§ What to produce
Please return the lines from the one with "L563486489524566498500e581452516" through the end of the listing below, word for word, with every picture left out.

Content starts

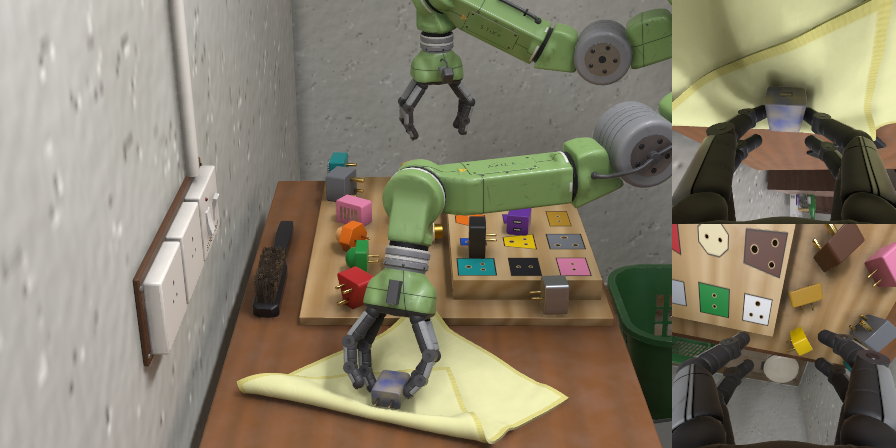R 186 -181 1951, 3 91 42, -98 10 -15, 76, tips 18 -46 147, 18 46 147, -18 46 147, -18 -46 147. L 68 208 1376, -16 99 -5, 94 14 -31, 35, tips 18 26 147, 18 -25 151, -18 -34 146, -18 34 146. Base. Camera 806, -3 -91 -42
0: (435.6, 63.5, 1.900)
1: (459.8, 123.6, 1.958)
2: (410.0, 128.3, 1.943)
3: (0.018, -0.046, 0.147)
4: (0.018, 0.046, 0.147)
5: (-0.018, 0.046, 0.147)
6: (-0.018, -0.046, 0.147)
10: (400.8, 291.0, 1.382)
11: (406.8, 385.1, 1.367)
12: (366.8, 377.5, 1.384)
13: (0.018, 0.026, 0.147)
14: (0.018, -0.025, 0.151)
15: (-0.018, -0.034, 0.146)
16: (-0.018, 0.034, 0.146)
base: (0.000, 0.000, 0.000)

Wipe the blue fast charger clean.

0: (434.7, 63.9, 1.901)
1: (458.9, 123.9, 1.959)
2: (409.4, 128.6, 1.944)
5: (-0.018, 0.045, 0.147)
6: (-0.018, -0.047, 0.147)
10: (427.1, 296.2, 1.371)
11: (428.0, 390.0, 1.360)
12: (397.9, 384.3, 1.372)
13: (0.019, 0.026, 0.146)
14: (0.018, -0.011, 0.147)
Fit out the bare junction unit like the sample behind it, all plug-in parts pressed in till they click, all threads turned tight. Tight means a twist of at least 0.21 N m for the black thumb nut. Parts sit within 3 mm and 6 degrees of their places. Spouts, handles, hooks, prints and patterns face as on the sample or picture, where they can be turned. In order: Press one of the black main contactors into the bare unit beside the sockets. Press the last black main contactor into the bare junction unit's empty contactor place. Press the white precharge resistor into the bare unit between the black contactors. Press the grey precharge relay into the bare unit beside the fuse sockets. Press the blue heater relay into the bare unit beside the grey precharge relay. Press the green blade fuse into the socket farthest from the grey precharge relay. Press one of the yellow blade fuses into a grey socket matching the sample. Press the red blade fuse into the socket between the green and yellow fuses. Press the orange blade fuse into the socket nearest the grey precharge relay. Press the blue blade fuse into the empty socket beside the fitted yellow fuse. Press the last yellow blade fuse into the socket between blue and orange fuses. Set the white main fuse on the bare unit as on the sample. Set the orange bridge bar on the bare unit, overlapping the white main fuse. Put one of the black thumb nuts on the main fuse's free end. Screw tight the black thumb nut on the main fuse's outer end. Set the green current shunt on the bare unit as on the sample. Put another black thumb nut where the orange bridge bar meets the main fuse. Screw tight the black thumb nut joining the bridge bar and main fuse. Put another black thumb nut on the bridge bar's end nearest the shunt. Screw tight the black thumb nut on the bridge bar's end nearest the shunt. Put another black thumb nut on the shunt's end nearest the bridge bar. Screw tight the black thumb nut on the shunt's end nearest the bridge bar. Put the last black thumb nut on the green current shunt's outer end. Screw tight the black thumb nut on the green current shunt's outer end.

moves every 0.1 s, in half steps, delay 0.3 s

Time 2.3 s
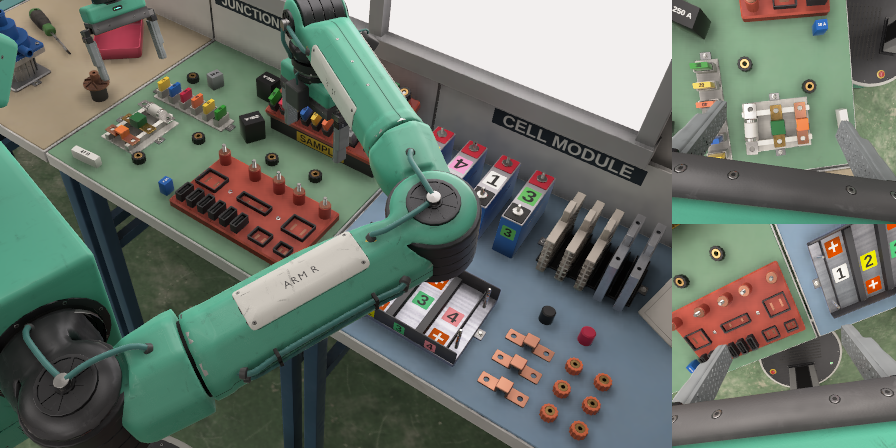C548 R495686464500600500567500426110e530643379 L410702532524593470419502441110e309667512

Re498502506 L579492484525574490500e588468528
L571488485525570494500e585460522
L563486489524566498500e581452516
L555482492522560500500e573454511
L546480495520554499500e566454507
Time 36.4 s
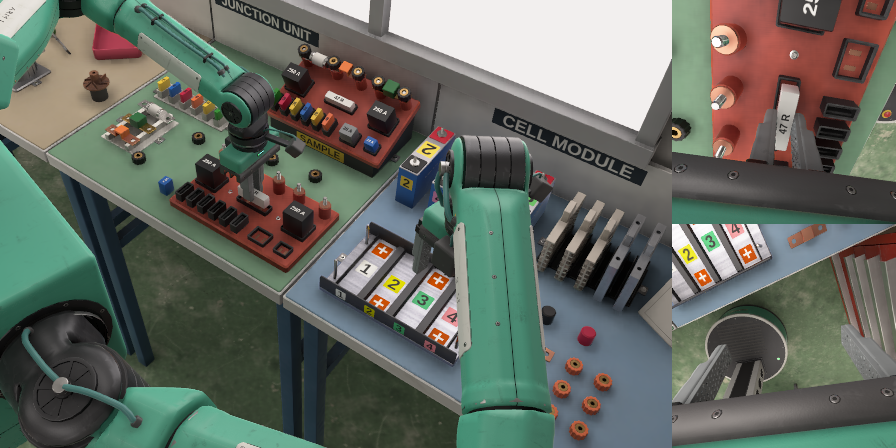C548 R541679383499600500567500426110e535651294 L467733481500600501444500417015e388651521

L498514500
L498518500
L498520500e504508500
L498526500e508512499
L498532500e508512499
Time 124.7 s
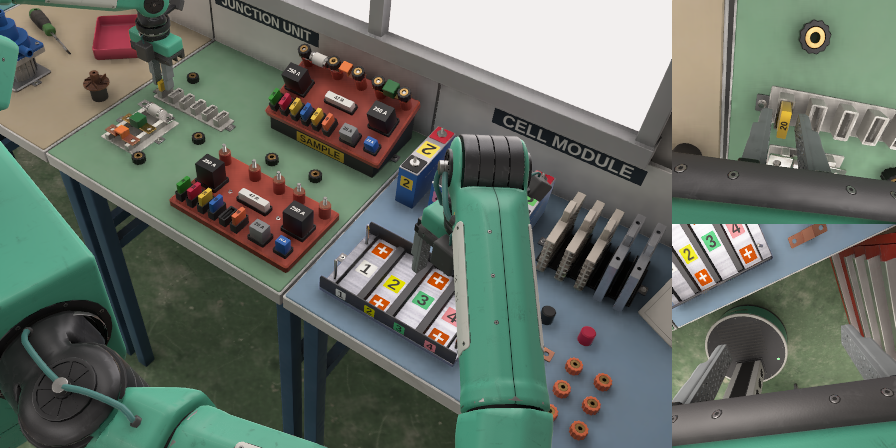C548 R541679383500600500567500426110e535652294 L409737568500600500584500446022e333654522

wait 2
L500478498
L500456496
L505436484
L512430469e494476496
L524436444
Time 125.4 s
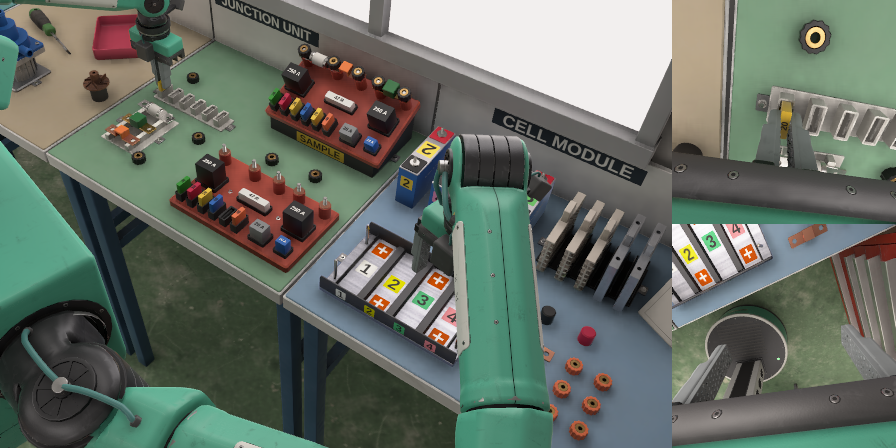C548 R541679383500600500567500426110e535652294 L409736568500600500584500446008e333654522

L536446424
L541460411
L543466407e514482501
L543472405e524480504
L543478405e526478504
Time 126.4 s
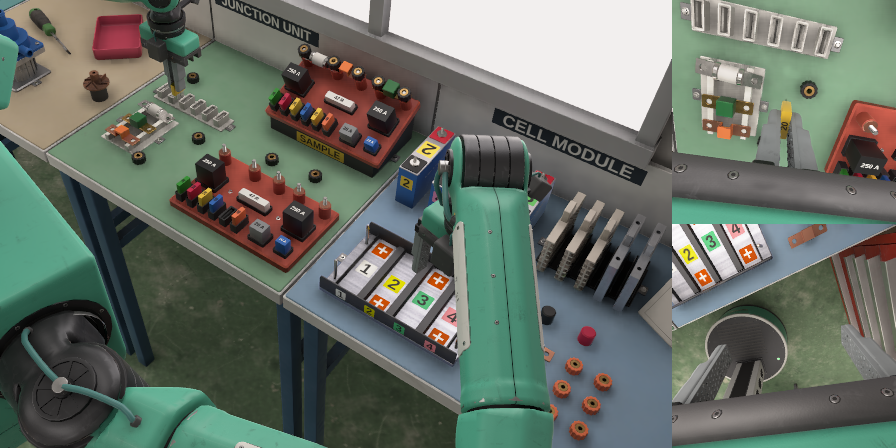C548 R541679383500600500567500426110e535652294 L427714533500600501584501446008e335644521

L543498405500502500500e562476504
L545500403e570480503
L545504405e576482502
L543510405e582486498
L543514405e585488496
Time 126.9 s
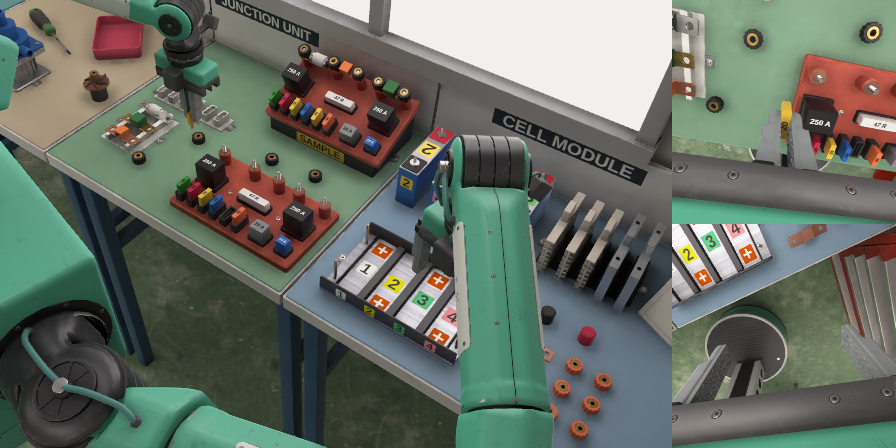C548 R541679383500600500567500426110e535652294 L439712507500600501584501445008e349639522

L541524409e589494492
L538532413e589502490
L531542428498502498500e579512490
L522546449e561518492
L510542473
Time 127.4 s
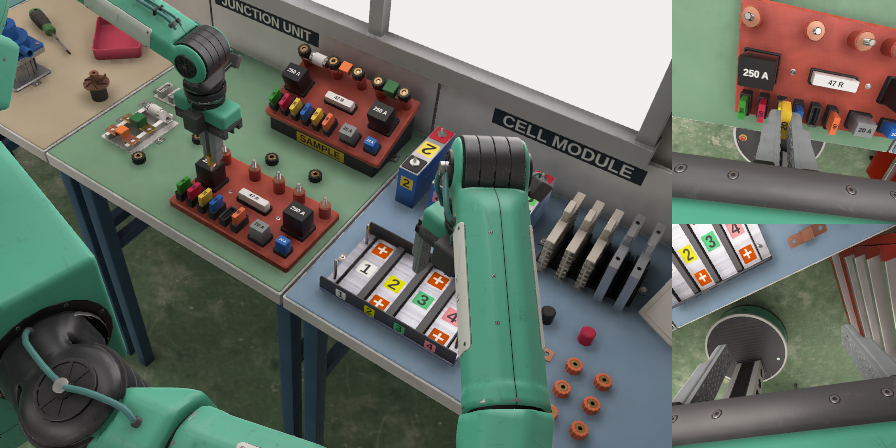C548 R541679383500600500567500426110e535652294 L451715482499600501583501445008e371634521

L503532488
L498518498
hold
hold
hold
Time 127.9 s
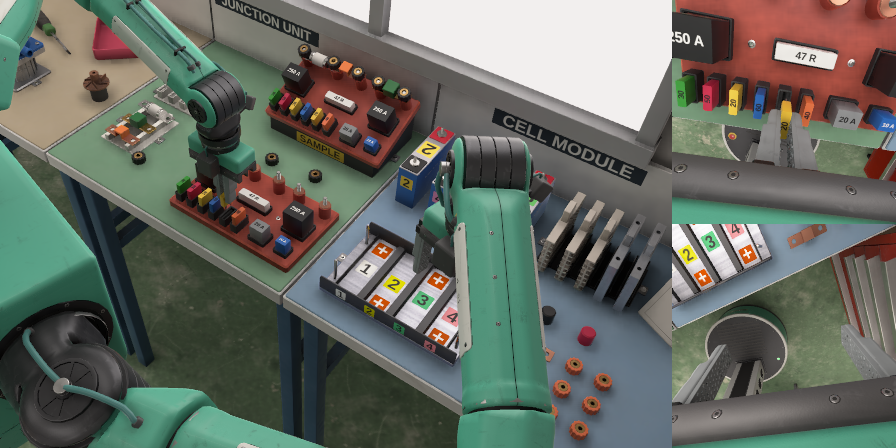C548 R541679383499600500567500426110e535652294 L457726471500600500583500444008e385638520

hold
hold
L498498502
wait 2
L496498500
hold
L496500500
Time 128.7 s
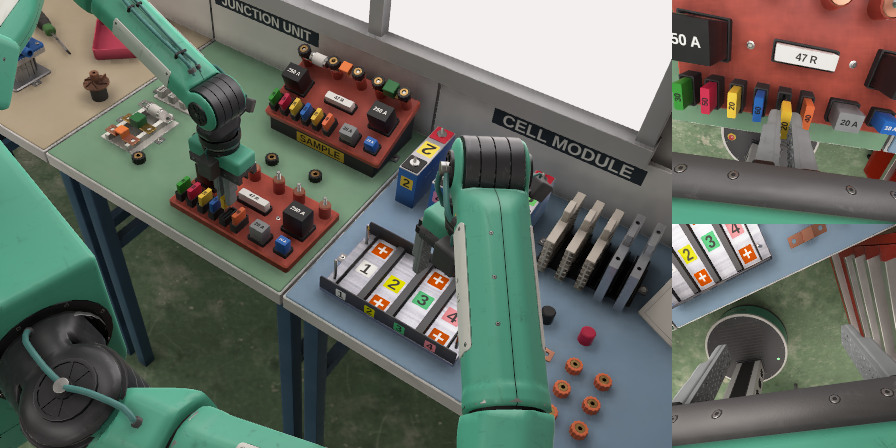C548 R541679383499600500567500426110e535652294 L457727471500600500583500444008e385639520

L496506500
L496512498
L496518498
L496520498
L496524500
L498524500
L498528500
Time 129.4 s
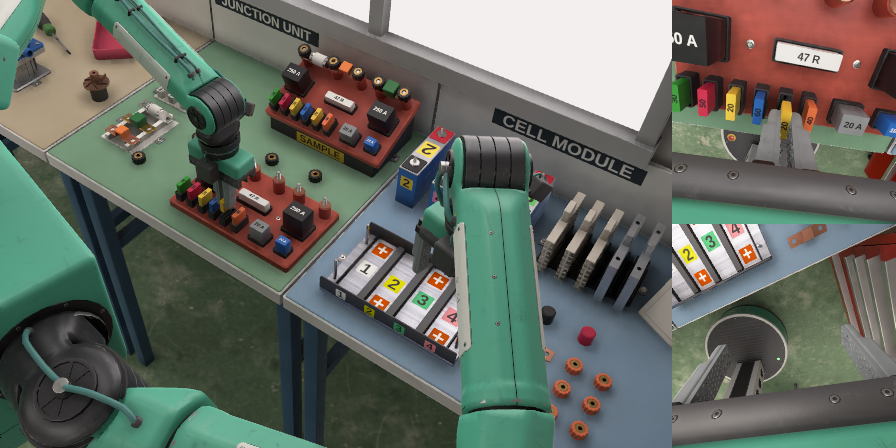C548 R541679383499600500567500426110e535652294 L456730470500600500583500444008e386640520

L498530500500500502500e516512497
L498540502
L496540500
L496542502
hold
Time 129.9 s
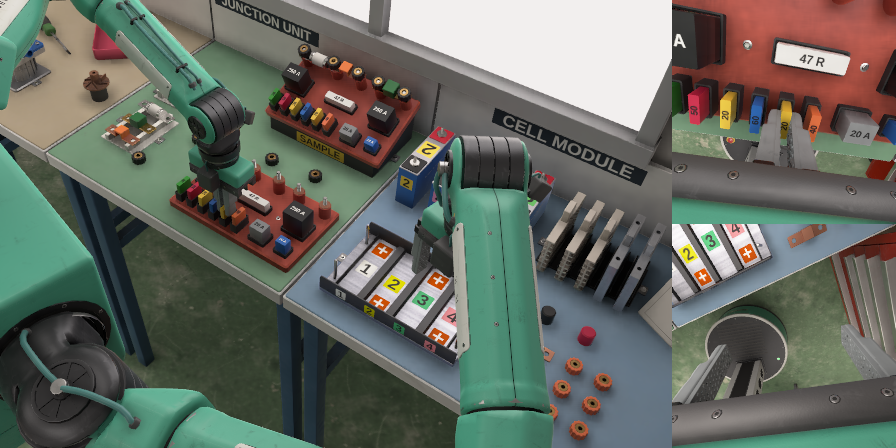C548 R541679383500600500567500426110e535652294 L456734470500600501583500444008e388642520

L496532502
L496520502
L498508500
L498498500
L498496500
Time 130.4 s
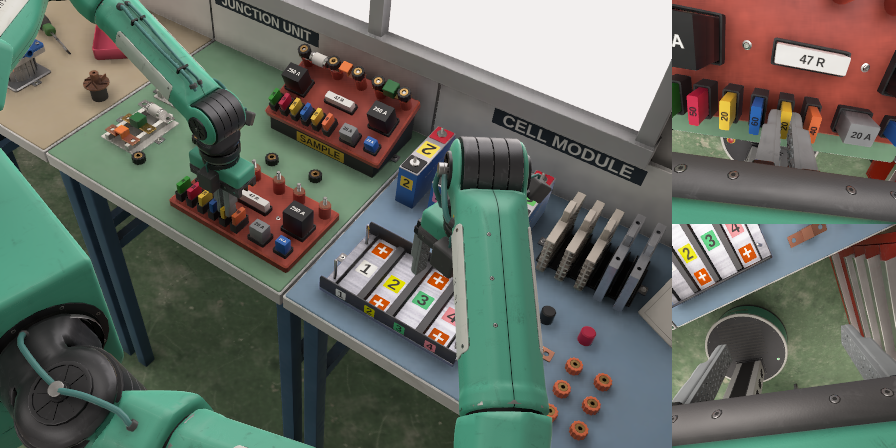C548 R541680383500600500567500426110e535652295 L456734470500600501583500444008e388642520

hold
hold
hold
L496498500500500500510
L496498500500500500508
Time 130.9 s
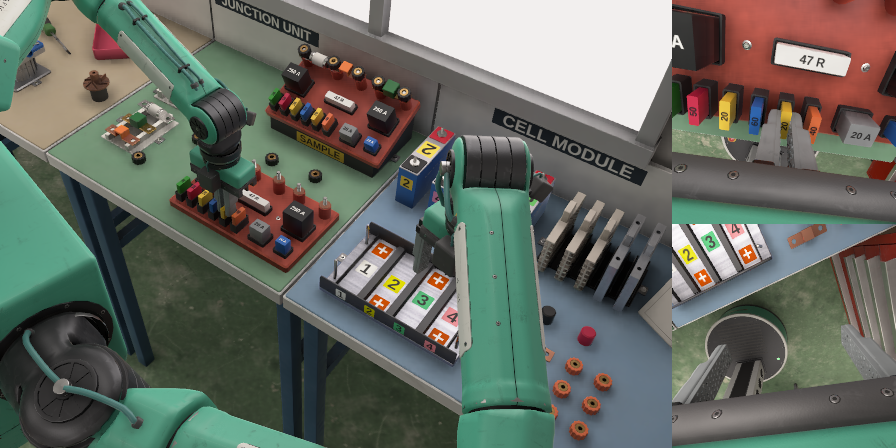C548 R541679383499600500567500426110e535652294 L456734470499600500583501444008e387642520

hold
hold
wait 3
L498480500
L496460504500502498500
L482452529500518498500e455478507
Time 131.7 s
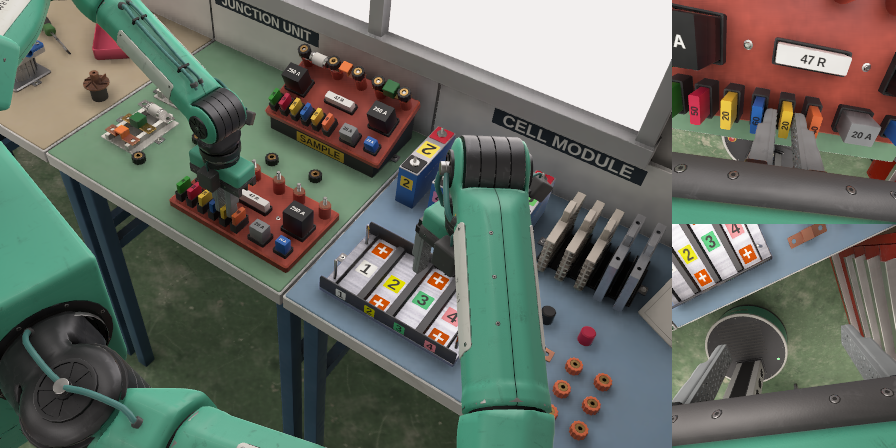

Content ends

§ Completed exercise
L563486489524566498500e581452516
L555482492522560500500e573454511
L546480495520554499500e566454507
Time 36.4 s
C548 R541679383499600500567500426110e535651294 L467733481500600501444500417015e388651521

L498514500
L498518500
L498520500e504508500
L498526500e508512499
L498532500e508512499
Time 124.7 s
C548 R541679383500600500567500426110e535652294 L409737568500600500584500446022e333654522

wait 2
L500478498
L500456496
L505436484
L512430469e494476496
L524436444
Time 125.4 s
C548 R541679383500600500567500426110e535652294 L409736568500600500584500446008e333654522

L536446424
L541460411
L543466407e514482501
L543472405e524480504
L543478405e526478504
Time 126.4 s
C548 R541679383500600500567500426110e535652294 L427714533500600501584501446008e335644521

L543498405500502500500e562476504
L545500403e570480503
L545504405e576482502
L543510405e582486498
L543514405e585488496
Time 126.9 s
C548 R541679383500600500567500426110e535652294 L439712507500600501584501445008e349639522

L541524409e589494492
L538532413e589502490
L531542428498502498500e579512490
L522546449e561518492
L510542473
Time 127.4 s
C548 R541679383500600500567500426110e535652294 L451715482499600501583501445008e371634521

L503532488
L498518498
hold
hold
hold
Time 127.9 s
C548 R541679383499600500567500426110e535652294 L457726471500600500583500444008e385638520

hold
hold
L498498502
wait 2
L496498500
hold
L496500500
Time 128.7 s
C548 R541679383499600500567500426110e535652294 L457727471500600500583500444008e385639520

L496506500
L496512498
L496518498
L496520498
L496524500
L498524500
L498528500
Time 129.4 s
C548 R541679383499600500567500426110e535652294 L456730470500600500583500444008e386640520

L498530500500500502500e516512497
L498540502
L496540500
L496542502
hold
Time 129.9 s
C548 R541679383500600500567500426110e535652294 L456734470500600501583500444008e388642520

L496532502
L496520502
L498508500
L498498500
L498496500
Time 130.4 s
C548 R541680383500600500567500426110e535652295 L456734470500600501583500444008e388642520

hold
hold
hold
L496498500500500500510
L496498500500500500508
Time 130.9 s
C548 R541679383499600500567500426110e535652294 L456734470499600500583501444008e387642520

hold
hold
wait 3
L498480500
L496460504500502498500
L482452529500518498500e455478507
Time 131.7 s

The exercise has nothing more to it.